Moreover, it is extremely important for businesses to adopt a privacy-first method. This means being completely open with customers. Businesses should explain what data is collected and how it is put to use. Also, they should give customers simple controls to manage their preferences.
Building up this trust is the only way to earn the ability to use AI powered personalization correctly.
Principle 2: Adopt a Phased, Value-Driven Roadmap
Trying to do everything at once often leads to poor results. Instead, it is better to start out small. You can identify one or two high-impact use cases. These should be able to produce a clear and measurable return on investment. An abandoned cart email campaign is a good example.
Success in these first projects will build momentum. Additionally, it will create support within the business for more complex projects down the line.
Principle 3: Foster an AI-Ready Culture and Workforce
Technology by itself is not enough. After all, people are what drive success. The future will depend on a workforce that mixes both humans and AI.
Personalization AI calls for investment in training. This training helps marketing teams get good at using AI tools. It also teaches them the principles of ethical governance.
As AI takes over more analytical tasks, human roles will need to change. People will have to direct their attention to high-level strategy, creativity, and ethical supervision. In short, they will become AI managers who can guide their new AI co-workers.
Why Choose Thunai for AI-Powered Personalization?
With Thunai, you get a powerful platform for AI personalization in both customer and employee experiences, designed to constantly learn and improve based on your organisation’s needs.
This means you can implement hyper-personalized, one-to-one customer journeys, orchestrate dynamic campaigns through the usage of email, chat, and AI voice agents, which are highly customizable.
Moreover, our Thunai comes with application agents and opportunity agents that are designed to automate daily tasks like updating your CRM, tickets, and identifying potential prospects for personalized outreach.
Did we mention it also automates meeting notes and action items to specific users? Want to see how we turn your data into a competitive advantage? Try Thunai for free today!
FAQs on AI Personalization
What is AI personalization?
AI personalization draws on machine learning algorithms. These algorithms are used to break down customer data in real time. Also, the system uses this information to set up experiences and content. After doing this, it puts forward product recommendations made for each user.

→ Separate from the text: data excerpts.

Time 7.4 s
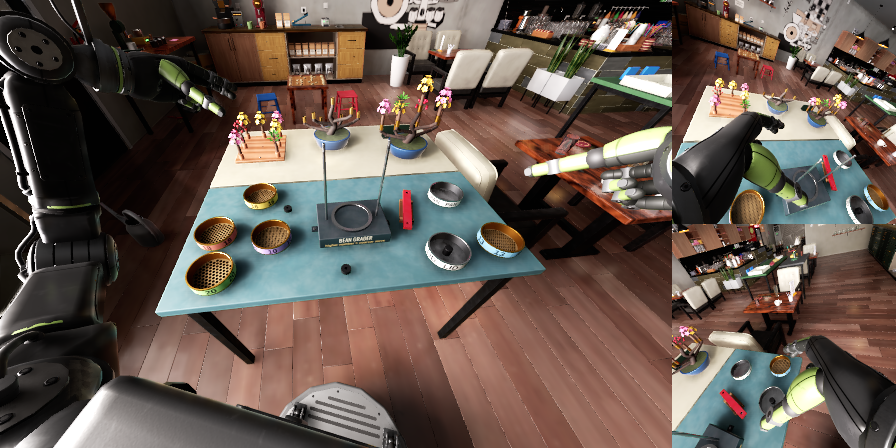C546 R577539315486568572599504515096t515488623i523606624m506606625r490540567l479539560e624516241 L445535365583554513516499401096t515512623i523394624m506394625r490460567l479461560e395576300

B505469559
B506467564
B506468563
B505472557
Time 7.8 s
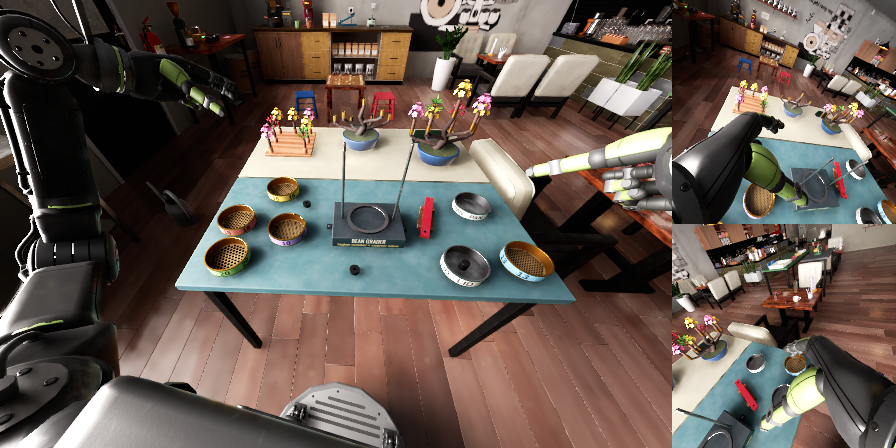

Can you make a personalized AI?
Yes, it is possible to come up with a personalized AI experience. In short, this is done by adjusting an existing foundation model. You would use your own specific data for this adjustment. For instance, Thunai permits you to set up your own AI agents for personal or business use. Better yet, these agents are trained on your own knowledge base.
What is personalization in Gen AI?
Personalization within Generative AI is about influencing a model's output. This makes the output more relevant and specific to an individual user. To bring this about, the AI is adapted by taking in a person's data, preferences, and past interactions. Consequently, the AI can come up with new text, images, or other content. This new content then matches up with that person's specific style and needs.
What are AI models?
AI models make up a central part of any artificial intelligence system. At their core, they are large and complex programs. These programs have been trained on massive amounts of data. Because of this training, they can carry out several functions. For example, they learn to pick out patterns. They can also make predictions and come up with new content.
How is AI used in personalized marketing?
When it comes to personalized marketing, AI is used to look into customer behavior. After that, it automatically sends out targeted advertising and emails. It also puts forward product recommendations. Specifically, these suggestions are based on a person's past interactions and behavior. By the way, if you are looking for something specific, we have gone over using AI lead generation tools in the past.